Pur incrociandosi con gli analoghi filoni realisti di paesi come la Francia, la Germania, l’Austria,  i Paesi Bassi e la Scandinavia, gli artisti italiani del Realismo Magico seguono percorsi individuali. Contrastando le ideologie nazionaliste e l’ingerenza del regime nelle loro scelte artistiche, attraverso l’immaginazione definiscono una nuova modalità espressiva dell’arte “algida, tersa, spesso indagata nei più minuti dettagli, talmente realistica da rivelarsi inevitabilmente inquietante e straniante” come affermano i curatori della mostra Realismo magico. Uno stile italiano Gabriella Belli e Valerio Terraroli.

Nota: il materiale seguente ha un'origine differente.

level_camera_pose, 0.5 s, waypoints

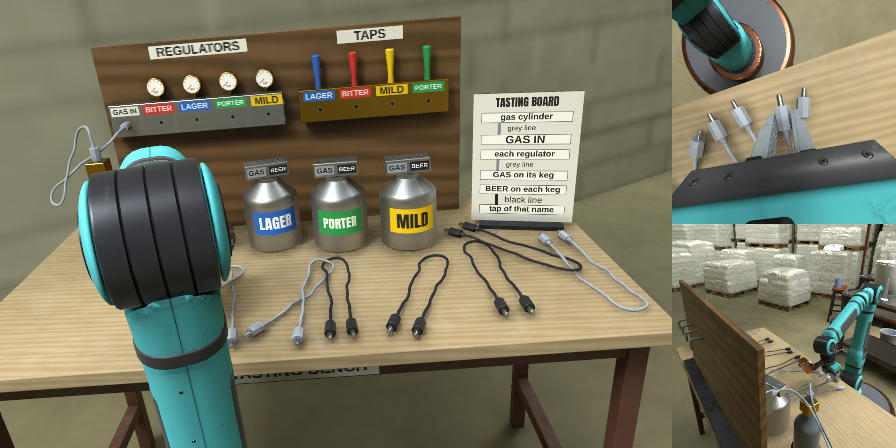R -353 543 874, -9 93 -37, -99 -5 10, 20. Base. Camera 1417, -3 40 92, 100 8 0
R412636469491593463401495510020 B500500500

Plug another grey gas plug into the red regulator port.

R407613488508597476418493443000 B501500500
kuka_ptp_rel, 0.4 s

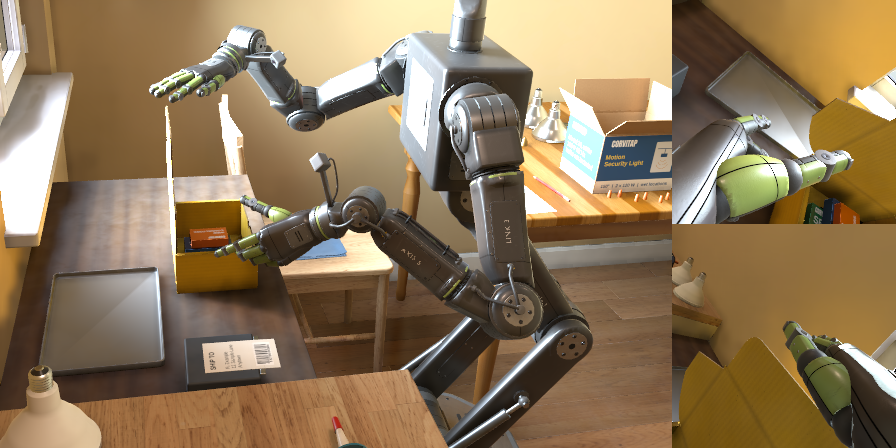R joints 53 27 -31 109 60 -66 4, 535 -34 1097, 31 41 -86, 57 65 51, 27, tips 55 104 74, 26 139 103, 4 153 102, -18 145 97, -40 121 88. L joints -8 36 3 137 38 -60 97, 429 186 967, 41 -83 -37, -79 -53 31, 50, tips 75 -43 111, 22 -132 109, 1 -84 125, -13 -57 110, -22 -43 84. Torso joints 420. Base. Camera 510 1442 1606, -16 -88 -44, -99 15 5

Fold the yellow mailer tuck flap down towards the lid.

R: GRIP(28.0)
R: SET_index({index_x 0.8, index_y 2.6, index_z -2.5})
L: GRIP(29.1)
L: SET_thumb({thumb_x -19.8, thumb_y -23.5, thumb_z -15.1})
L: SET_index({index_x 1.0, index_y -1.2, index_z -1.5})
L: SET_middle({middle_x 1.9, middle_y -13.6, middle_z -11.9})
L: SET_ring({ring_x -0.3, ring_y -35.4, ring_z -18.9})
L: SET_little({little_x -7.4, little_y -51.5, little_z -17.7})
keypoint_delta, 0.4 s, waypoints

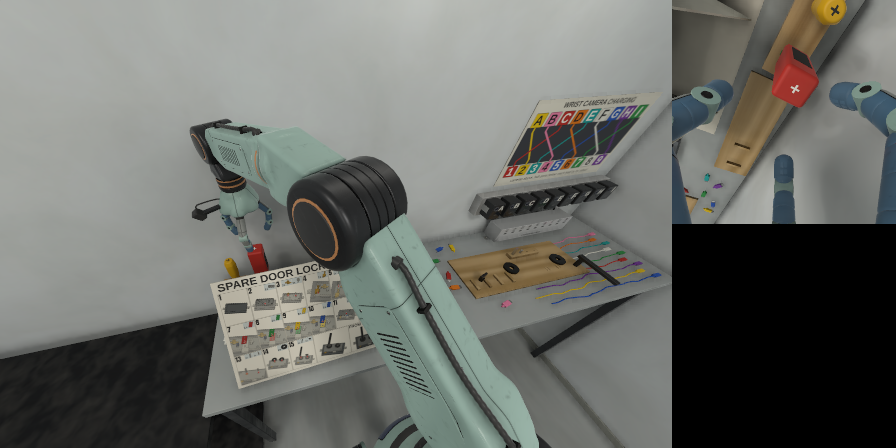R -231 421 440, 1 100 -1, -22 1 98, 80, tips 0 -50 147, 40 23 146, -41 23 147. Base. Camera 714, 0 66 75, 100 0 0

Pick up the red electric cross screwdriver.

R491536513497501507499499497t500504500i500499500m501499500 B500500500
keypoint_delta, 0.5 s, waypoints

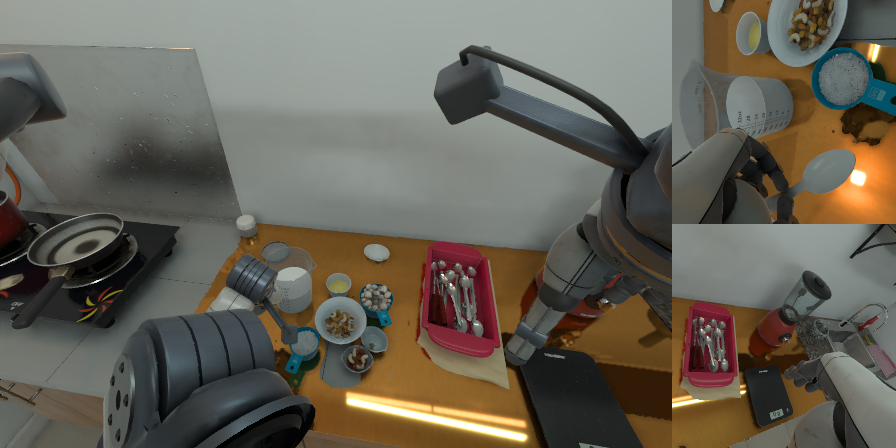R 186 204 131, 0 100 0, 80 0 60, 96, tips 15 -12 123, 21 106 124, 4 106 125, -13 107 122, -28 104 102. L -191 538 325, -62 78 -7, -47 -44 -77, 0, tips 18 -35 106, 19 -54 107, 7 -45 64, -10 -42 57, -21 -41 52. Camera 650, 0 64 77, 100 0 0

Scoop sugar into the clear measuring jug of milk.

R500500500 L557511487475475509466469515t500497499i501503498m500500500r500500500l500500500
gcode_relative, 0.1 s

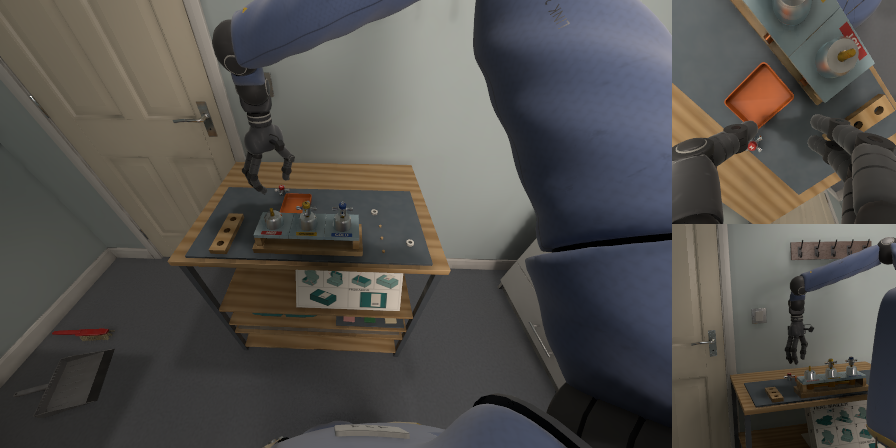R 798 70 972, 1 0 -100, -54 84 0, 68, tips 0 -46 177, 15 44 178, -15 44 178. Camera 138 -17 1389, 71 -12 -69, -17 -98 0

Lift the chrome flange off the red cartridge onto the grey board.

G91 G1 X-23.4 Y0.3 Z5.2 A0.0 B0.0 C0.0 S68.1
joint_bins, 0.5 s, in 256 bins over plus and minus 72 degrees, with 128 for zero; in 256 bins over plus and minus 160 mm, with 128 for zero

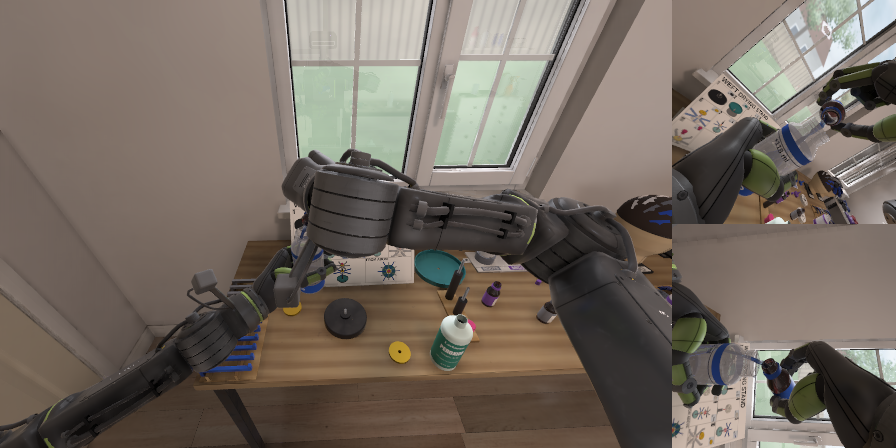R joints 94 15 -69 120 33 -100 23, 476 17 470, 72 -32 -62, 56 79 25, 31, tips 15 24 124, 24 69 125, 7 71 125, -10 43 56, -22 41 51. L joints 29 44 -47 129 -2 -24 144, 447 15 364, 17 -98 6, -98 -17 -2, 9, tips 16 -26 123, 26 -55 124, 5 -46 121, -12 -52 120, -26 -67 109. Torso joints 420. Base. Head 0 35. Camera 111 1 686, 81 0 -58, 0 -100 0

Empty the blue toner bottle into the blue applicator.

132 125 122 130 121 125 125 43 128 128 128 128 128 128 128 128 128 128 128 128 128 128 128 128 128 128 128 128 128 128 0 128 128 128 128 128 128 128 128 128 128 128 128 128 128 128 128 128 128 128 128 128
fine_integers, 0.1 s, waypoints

La mostra Realismo Magico al Palazzo Reale

Con una accurata ricostruzione filologica e storiografica, la mostra in corso al Palazzo Reale di Milano fino al 27 febbraio 2022 presenta oltre ottanta capolavori della suggestiva e complessa corrente artistica, fornendoci un nuovo sguardo e una nuova chiave di lettura del Movimento, che mette al centro quel peculiare periodo storico artistico che ha subito a lungo una damnatio memoriae. Trent’anni dopo l’ultima mostra milanese dedicata al tema da Maurizio Fagiolo dell’Arco, questa mostra corale torna a far risplendere i capolavori italiani messi in relazione a opere della Neue Sachlickheit, la cosiddetta “Nuova oggettività” tedesca. Fu per primo Emilio Bertonati, grande gallerista e critico d’arte (1934-1981) ad aver il merito di far conoscere il Realismo Magico all’inizio degli anni Sessanta, attraverso la sede milanese e di Monaco di Baviera della Galleria del Levante. L’attuale mostra rende omaggio all’intuizione e intelligenza critica con cui Bertonati ha realizzato un’emblematica collezione privata presentandola integralmente insieme ad altre opere provenienti da importanti collezioni e da Musei.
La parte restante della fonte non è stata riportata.